What was on Lipkin's mind as she waited to be examined is what was on Congress's mind in 2005: DNA. Investigators and prosecutors need victims to be examined as soon as possible after a rape in order to collect semen, hair, skin or saliva that the attacker may have forcefully transmitted in order to connect DNA evidence with the perpetrator. Sexual assault experts say victims need time to heal from the attack, emotionally and physically, before they can make choices about whether or not they want to pursue legal action. These contradictory needs prompted Congress to add a stipulation to the 2005 reauthorization of the Violence Against Women Act (VAWA) which would require that states provide free sexual assault exams and collection of rape kit evidence to survivors, even if the victim does not report the crime to police or does not wish to cooperate with law enforcement. Next year marks the first year that all states will be obligated to provide the services. It is hoped the Act will create balance between the conflicting needs of law enforcement's need to collect physical evidence in a timely manner, and victims' needs for more time to recover and subsequently, make decisions.
Pinpointing the problem
Cindy Dyer, director of the U.S. Department of Justice Office on Violence Against Women (OVW) and a 14-year veteran of domestic violence and sexual assault prosecution, explains that in the past, two things commonly occurred: First, a victim would present at the hospital after a rape and relate that he or she did not want to press charges, or at least not at that time. It was not uncommon, Dyer says, for the hospital and police to reject the victim for a sexual assault examination since the victim was unsure if he or she would prosecute the case. Or second, the victim may have had an exam, but the hospital and police made the victim responsible for charges unless he or she agreed to prosecute. It is these legacy practices that the VAWA addition was implemented to combat.
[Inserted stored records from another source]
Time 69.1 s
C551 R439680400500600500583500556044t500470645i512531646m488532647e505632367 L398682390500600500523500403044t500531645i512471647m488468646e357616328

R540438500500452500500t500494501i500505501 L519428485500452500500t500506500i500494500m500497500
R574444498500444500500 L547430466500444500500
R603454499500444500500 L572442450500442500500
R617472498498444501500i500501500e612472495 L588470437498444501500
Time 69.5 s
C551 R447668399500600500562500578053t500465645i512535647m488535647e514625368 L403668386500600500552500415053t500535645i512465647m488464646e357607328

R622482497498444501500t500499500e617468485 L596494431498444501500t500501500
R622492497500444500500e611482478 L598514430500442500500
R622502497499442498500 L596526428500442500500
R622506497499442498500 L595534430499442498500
"This act was developed to balance the need to obtain evidence quickly, but recognize that a victim may not be able to make the decision whether or not she wants to prosecute so quickly," Dyer explains. "It is imperative that we chain the evidence right after it occurs because it begins to disappear afterward."
Gina Scaramella, who has been the executive director of the Boston Area Rape Crisis Center (BARCC) for five years, says that rape victims can feel overwhelmed or frightened and many do not want to interact with police. She says that the VAWA free exam stipulation is in the best interest of victims, adding, "Not having a mandatory report invites people to come to the hospital whether or not they're sure that they want to report to police," Scaramella says.
Dyer and Deputy Chief Steve Bellshaw of the City of Salem Police Department agree that the provision within the act removes the quid pro quo relationship between victims and law enforcement that had been common — if not standard — when it came to providing financial assistance for the forensic medical exam. Bellshaw, a 19-year veteran of police work, had been a sex crime investigator in the early '90s, back when Oregon did not voluntarily provide exams to survivors. He says if a victim was not willing to report, the approach leaned toward saving public resources.